Apply various calibration adjustments to a single or set of images raw images.

Args

images : numpy.ndarray
Raw images to perform calibration procedures on.
cal_flatfield : Calibration
Calibration object containing the flatfield data to utilize. This field is required if the step_flatfield_corection is set to True.
cal_rayleighs : Calibration
Calibration object containing the Rayleighs data to utilize. This field is required if the step_rayleighs_calibration is set to True.
step_dark_frame_correction : bool
Perform the dark frame correction step. Defaults to True.
step_flatfield_calibration : bool
Perform the flatfield correction step. Defaults to True.

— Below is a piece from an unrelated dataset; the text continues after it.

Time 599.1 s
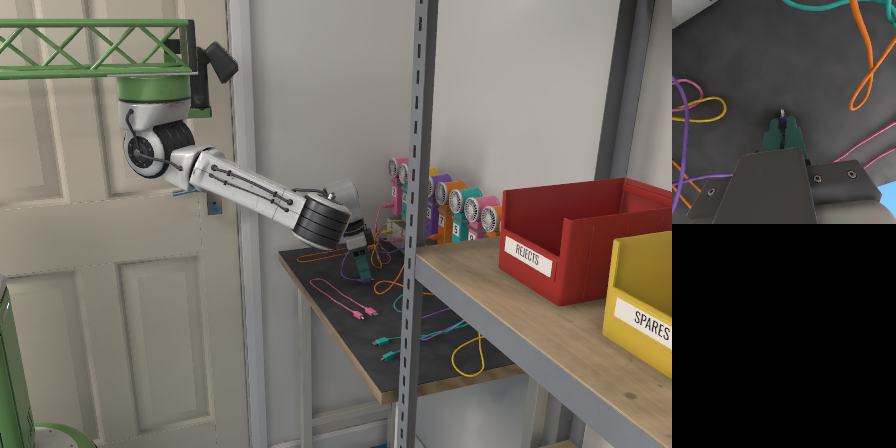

Note that the cal_flatfield parameter must be supplied if this is True.
step_rayleighs_calibration : bool
Perform the Rayleighs conversion step. Defaults to True. Note that the cal_rayleighs parameter must be supplied if this is True.
exposure_length_sec : float
Force the exposure length to be a certain value. Default is TREx NIR's nominal operating mode exposure length of 5.0 seconds. Adjusting this field should be done with caution.

Returns

The calibrated images.

The shape of the calibrated data will be same as the input images. The dtype of the calibrated data will depend on if the Rayleighs conversion was performed. If it was, a float32 array will be returned. If it wasn't, the dtype will be the same as input images' dtype.

Raises

ValueError
issues encountered with supplied parameters.